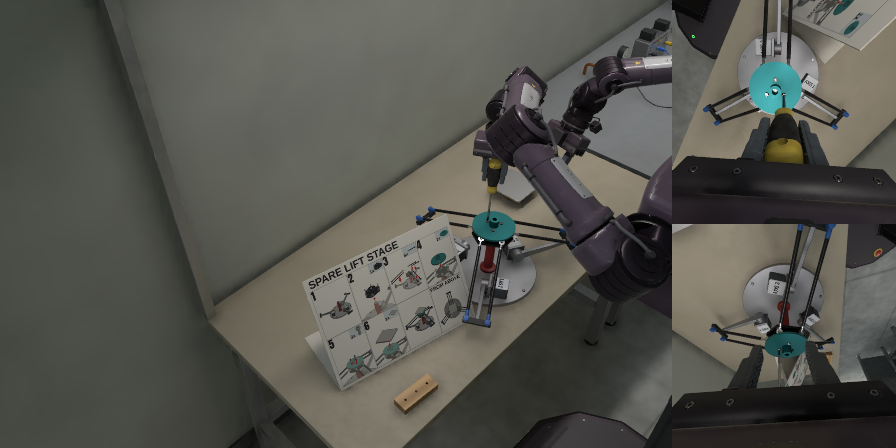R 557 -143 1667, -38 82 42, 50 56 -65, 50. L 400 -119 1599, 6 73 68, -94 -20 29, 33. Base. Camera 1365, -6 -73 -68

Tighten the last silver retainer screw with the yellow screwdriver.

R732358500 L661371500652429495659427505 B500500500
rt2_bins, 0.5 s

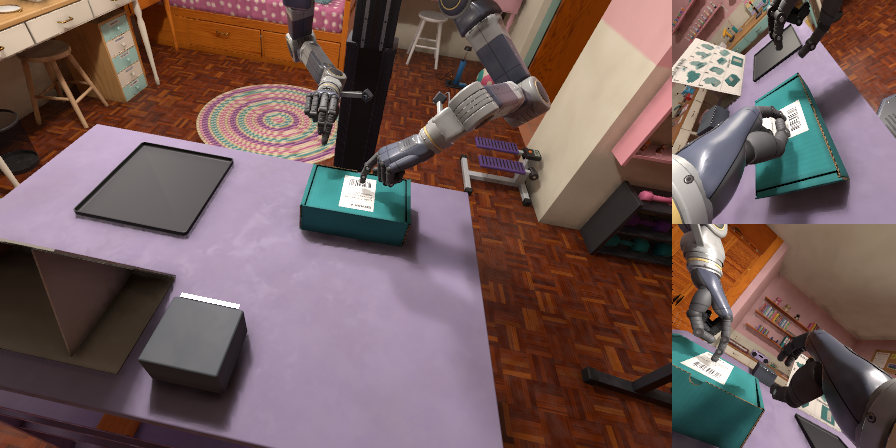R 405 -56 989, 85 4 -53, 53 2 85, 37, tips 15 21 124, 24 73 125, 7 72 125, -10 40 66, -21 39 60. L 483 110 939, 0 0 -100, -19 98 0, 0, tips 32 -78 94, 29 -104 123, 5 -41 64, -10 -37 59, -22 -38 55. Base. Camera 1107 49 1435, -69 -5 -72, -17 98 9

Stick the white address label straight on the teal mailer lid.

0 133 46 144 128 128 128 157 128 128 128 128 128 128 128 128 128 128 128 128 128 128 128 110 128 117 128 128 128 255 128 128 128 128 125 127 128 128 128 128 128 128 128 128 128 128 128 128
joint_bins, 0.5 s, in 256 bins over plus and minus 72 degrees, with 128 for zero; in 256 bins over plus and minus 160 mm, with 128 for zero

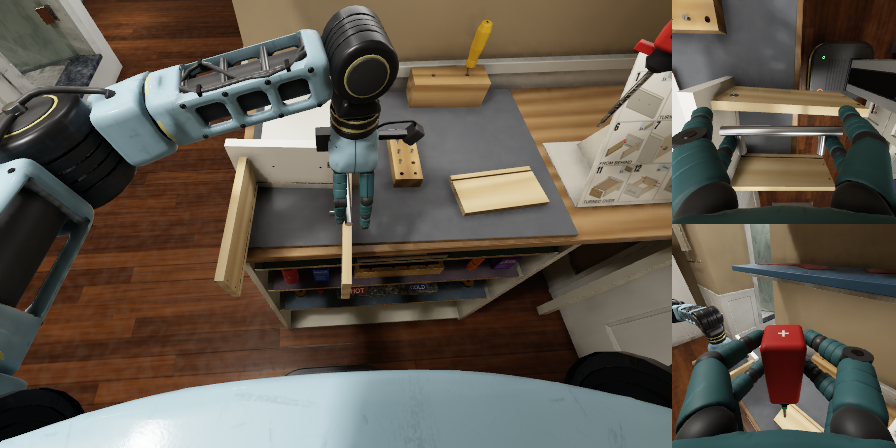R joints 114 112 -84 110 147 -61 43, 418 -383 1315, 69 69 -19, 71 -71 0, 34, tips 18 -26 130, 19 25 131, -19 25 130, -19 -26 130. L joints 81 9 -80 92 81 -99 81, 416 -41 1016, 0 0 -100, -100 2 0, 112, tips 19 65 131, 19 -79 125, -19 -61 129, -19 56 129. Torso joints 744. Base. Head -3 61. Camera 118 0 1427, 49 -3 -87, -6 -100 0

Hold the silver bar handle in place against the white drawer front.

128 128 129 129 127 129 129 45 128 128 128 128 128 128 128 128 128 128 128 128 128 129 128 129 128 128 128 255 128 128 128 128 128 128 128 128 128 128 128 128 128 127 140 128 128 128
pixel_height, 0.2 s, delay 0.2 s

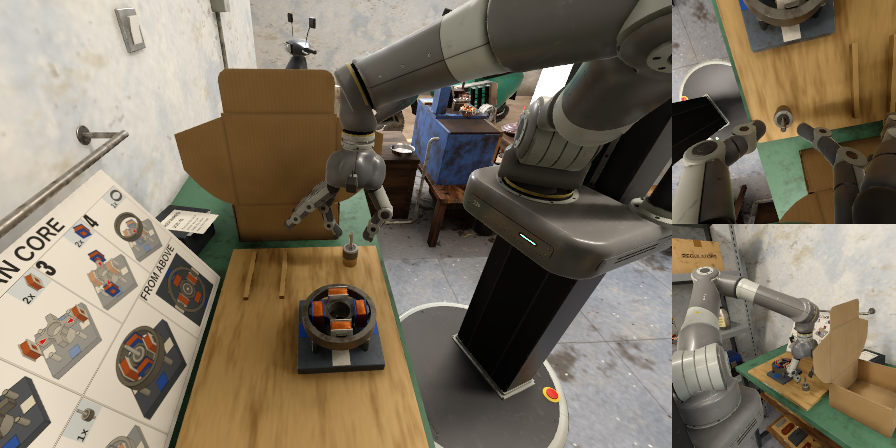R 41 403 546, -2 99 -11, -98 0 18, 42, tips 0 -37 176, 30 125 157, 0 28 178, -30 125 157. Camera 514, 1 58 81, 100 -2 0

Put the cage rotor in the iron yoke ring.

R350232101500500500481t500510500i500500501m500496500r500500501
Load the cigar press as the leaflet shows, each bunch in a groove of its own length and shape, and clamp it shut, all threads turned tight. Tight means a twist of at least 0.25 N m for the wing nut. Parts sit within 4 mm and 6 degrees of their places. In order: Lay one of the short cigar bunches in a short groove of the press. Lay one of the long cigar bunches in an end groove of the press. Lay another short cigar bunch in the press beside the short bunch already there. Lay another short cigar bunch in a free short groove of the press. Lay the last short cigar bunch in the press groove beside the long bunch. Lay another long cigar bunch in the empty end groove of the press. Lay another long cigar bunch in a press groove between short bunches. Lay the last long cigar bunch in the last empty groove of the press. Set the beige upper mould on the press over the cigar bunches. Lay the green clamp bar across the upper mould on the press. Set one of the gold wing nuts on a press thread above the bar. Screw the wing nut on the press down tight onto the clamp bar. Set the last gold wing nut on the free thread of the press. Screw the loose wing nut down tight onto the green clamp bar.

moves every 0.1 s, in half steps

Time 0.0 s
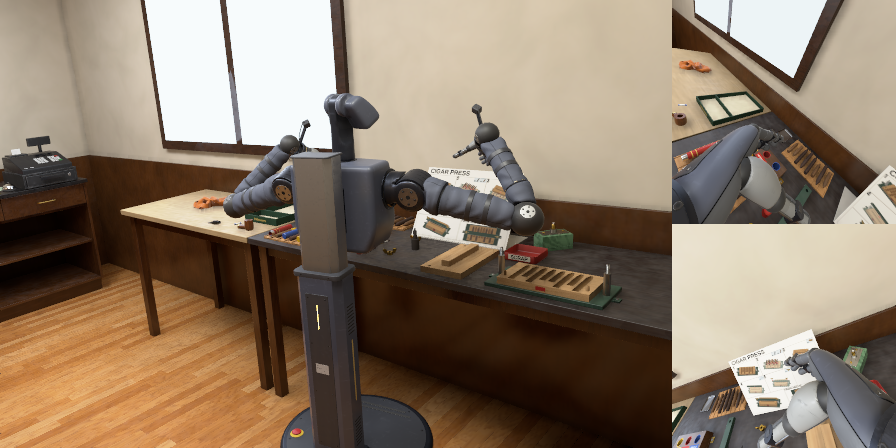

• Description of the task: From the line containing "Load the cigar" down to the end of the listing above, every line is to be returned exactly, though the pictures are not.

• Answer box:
Load the cigar press as the leaflet shows, each bunch in a groove of its own length and shape, and clamp it shut, all threads turned tight. Tight means a twist of at least 0.25 N m for the wing nut. Parts sit within 4 mm and 6 degrees of their places. In order: Lay one of the short cigar bunches in a short groove of the press. Lay one of the long cigar bunches in an end groove of the press. Lay another short cigar bunch in the press beside the short bunch already there. Lay another short cigar bunch in a free short groove of the press. Lay the last short cigar bunch in the press groove beside the long bunch. Lay another long cigar bunch in the empty end groove of the press. Lay another long cigar bunch in a press groove between short bunches. Lay the last long cigar bunch in the last empty groove of the press. Set the beige upper mould on the press over the cigar bunches. Lay the green clamp bar across the upper mould on the press. Set one of the gold wing nuts on a press thread above the bar. Screw the wing nut on the press down tight onto the clamp bar. Set the last gold wing nut on the free thread of the press. Screw the loose wing nut down tight onto the green clamp bar.

moves every 0.1 s, in half steps

Time 0.0 s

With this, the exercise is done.